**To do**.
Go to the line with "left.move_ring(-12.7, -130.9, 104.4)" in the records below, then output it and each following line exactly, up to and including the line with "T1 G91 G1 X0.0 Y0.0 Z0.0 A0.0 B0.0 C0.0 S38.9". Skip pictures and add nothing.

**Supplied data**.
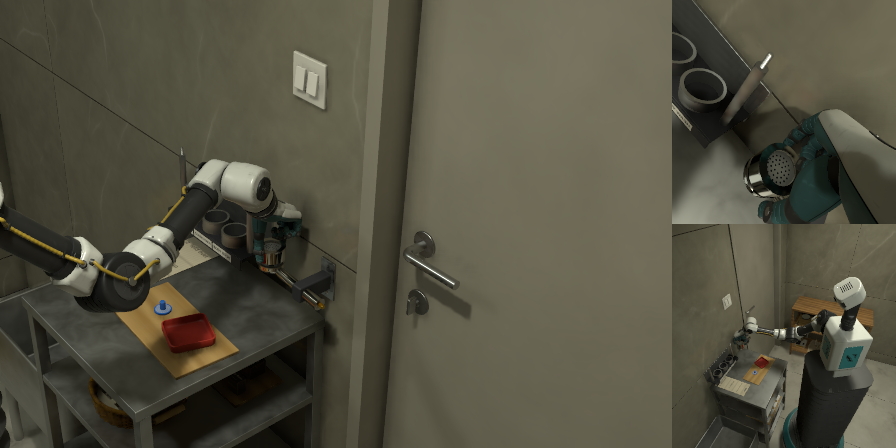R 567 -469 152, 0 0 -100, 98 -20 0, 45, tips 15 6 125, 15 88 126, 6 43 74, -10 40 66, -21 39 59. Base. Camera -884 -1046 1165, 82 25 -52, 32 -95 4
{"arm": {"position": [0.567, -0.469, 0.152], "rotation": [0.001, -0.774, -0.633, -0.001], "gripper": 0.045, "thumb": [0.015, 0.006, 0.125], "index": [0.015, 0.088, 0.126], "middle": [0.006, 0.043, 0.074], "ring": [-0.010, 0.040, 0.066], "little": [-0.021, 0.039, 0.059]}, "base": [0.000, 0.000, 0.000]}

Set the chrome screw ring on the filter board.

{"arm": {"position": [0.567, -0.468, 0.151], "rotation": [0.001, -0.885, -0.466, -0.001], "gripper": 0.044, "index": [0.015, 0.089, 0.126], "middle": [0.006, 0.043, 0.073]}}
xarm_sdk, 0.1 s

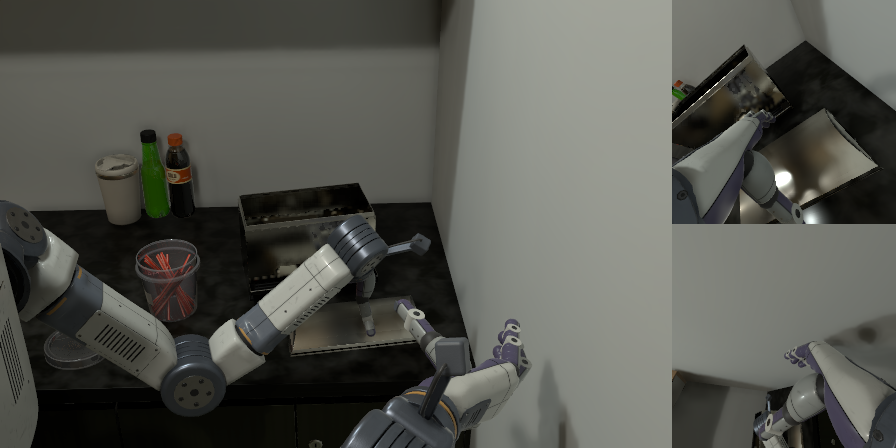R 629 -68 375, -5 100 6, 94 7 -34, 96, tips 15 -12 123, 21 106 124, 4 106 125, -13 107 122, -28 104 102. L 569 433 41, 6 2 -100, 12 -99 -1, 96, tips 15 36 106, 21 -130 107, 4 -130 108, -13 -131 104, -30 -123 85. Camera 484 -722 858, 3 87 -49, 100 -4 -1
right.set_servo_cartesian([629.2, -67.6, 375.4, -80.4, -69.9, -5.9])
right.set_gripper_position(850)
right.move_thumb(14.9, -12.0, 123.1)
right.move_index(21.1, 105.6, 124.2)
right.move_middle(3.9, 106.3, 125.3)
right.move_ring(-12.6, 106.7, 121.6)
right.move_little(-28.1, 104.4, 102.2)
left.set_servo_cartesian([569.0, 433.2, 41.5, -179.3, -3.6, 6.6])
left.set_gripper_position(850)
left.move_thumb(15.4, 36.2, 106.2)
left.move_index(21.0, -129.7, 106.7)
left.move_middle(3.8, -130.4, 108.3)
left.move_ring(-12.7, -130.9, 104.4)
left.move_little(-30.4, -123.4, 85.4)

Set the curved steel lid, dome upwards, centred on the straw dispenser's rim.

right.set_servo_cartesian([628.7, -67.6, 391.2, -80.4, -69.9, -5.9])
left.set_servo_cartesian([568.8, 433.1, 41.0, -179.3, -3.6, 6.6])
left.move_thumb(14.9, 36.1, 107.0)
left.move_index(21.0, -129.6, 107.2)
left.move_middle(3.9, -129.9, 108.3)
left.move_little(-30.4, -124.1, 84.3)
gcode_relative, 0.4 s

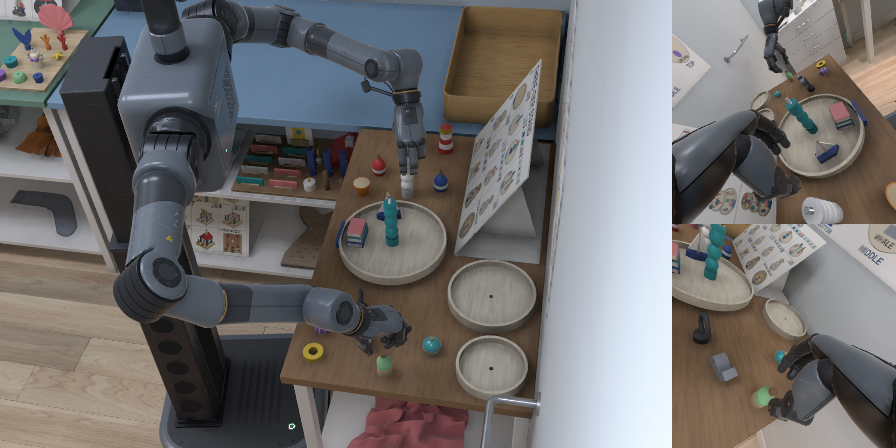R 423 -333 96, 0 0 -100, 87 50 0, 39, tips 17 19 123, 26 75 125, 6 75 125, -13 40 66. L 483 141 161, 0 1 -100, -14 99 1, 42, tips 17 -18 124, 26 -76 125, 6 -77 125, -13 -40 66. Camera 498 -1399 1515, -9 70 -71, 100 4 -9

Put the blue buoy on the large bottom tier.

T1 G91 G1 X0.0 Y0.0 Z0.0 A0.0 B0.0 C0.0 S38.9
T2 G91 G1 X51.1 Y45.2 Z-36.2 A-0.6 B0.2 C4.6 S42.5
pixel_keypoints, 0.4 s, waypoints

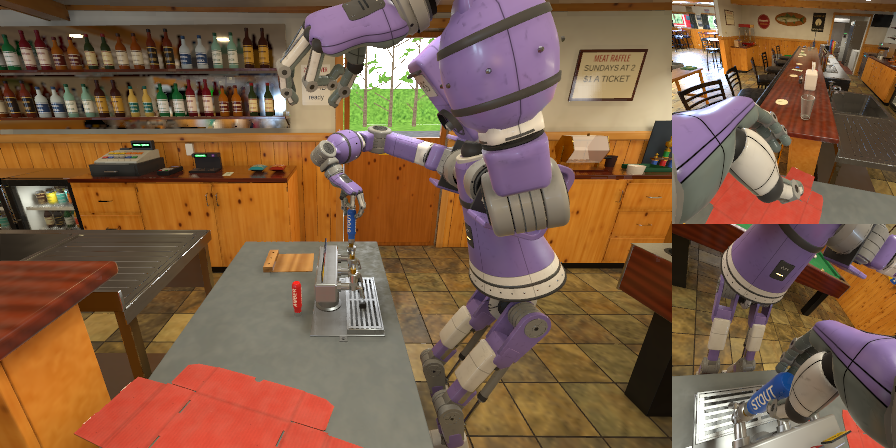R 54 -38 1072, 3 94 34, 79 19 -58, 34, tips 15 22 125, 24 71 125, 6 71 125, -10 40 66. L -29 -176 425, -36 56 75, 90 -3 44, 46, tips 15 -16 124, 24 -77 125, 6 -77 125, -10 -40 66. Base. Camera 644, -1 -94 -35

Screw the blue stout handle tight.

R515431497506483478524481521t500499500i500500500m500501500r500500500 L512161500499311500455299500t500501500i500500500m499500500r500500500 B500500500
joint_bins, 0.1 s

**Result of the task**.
left.move_ring(-12.7, -130.9, 104.4)
left.move_little(-30.4, -123.4, 85.4)

Set the curved steel lid, dome upwards, centred on the straw dispenser's rim.

right.set_servo_cartesian([628.7, -67.6, 391.2, -80.4, -69.9, -5.9])
left.set_servo_cartesian([568.8, 433.1, 41.0, -179.3, -3.6, 6.6])
left.move_thumb(14.9, 36.1, 107.0)
left.move_index(21.0, -129.6, 107.2)
left.move_middle(3.9, -129.9, 108.3)
left.move_little(-30.4, -124.1, 84.3)
gcode_relative, 0.4 s

R 423 -333 96, 0 0 -100, 87 50 0, 39, tips 17 19 123, 26 75 125, 6 75 125, -13 40 66. L 483 141 161, 0 1 -100, -14 99 1, 42, tips 17 -18 124, 26 -76 125, 6 -77 125, -13 -40 66. Camera 498 -1399 1515, -9 70 -71, 100 4 -9

Put the blue buoy on the large bottom tier.

T1 G91 G1 X0.0 Y0.0 Z0.0 A0.0 B0.0 C0.0 S38.9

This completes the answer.